The Cenral Islip Board of Education will continue

The Cenral Islip Board of Education will continue discussions tonight about adopting a homecoming king and queen selection policy after a female student -- Faith Shepherd, 17, left, -- was elected king in October. (Oct. 12, 2013) Photo Credit: Ursula Moore

Traditionally, the title for homecoming king is bestowed upon a boy.

At Central Islip Senior High School, this year’s title was given to a girl -- Faith Shepherd.

Shepherd, 17, who said she came out as a lesbian when she was 13, decided to run for homecoming king to make a statement about gender roles in society. She said she was inspired by her friend Regina, who lives in North Carolina.

She said they met through Facebook. Shepherd said Smith is transgender and has been bullied for years.

"I did this for my friend Regina,” Shepherd said. “Transgenders don't get equal roles in society. Transgenders aren't always treated very nicely in society. This is me standing up for transgenders and my friend.”

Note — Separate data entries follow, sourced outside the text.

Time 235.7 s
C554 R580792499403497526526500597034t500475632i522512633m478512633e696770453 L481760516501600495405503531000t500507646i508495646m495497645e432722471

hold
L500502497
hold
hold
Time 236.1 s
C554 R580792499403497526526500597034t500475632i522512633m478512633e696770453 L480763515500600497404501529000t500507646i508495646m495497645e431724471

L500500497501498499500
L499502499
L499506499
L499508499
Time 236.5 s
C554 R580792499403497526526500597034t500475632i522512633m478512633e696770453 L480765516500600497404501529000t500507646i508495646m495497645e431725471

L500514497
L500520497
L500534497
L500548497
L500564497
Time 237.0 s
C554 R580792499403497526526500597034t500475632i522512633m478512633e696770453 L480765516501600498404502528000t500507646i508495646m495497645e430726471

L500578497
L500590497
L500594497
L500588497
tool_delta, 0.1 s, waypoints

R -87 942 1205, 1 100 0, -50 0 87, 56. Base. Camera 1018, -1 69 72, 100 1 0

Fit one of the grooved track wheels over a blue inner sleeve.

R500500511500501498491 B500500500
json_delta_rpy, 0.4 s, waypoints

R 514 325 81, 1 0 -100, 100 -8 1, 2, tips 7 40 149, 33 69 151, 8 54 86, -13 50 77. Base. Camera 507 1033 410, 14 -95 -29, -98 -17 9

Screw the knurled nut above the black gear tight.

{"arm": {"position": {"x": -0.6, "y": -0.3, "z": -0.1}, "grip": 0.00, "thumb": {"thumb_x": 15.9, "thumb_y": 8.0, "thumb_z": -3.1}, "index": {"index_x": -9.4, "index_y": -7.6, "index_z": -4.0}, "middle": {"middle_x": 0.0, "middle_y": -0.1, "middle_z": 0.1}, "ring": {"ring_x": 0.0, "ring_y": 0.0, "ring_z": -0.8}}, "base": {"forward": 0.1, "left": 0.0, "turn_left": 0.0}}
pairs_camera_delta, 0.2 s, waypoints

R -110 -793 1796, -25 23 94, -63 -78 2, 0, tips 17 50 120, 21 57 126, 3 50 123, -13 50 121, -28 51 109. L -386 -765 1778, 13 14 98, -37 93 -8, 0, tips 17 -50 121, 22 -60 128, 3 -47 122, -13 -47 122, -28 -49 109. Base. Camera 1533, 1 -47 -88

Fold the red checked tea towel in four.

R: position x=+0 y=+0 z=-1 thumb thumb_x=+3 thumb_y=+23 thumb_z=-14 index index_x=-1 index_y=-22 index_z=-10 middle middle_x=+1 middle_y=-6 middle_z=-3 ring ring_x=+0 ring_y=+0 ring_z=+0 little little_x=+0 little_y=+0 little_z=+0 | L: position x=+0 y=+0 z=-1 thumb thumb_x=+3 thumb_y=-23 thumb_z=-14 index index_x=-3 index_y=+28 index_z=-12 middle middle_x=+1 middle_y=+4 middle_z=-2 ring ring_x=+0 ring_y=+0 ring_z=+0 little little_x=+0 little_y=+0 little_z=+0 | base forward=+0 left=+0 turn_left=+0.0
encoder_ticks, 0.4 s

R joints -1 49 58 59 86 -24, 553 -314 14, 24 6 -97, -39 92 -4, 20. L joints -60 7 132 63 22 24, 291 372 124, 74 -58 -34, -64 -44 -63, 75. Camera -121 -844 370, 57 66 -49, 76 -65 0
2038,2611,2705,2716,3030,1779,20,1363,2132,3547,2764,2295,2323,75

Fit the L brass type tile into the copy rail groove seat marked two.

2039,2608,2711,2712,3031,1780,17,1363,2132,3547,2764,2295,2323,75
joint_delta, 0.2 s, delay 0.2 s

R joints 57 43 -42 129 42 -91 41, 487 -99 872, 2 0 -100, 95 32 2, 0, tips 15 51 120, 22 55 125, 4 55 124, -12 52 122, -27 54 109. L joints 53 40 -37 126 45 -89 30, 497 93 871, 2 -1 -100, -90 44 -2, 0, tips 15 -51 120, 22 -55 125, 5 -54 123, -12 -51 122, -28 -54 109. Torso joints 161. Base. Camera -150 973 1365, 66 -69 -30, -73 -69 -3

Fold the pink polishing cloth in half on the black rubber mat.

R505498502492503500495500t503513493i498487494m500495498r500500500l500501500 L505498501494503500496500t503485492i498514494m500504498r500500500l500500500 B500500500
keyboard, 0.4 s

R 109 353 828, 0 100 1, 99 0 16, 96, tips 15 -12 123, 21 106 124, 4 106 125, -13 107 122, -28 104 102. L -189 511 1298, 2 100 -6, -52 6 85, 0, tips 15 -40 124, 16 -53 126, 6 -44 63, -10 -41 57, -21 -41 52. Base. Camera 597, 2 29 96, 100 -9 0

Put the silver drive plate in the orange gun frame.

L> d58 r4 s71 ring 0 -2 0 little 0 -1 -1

Riding in a car alongside her best friend, homecoming queen Valerie Baez, 17, Shepherd couldn't have been happier wearing her homecoming king sash over a suit jacket at the Central Islip homecoming parade. The parade stretched along Wheeler Road and ended at the Central Islip Senior High School football field.

The pair, along with a homecoming royal court for each grade, won the titles based on votes from their peers. This is the second time a girl has been voted homecoming king, according to some of the senior students, who said the first time was three years ago.

The parade featured a marching band, cheerleaders, and floats based on the school’s theme – Greek mythology – with some showcasing Poseidon, King Midas, Hercules and Hades. The parade also showcased CI Borg -- the school's robot.

Freshmen class advisers Luz Velazquez and Felicita Ramirez were thrilled to see the students and community showing school spirit.

“This parade gives everyone a sense of belonging," Velazquez said, "and it gives the students a chance to be proud of their school."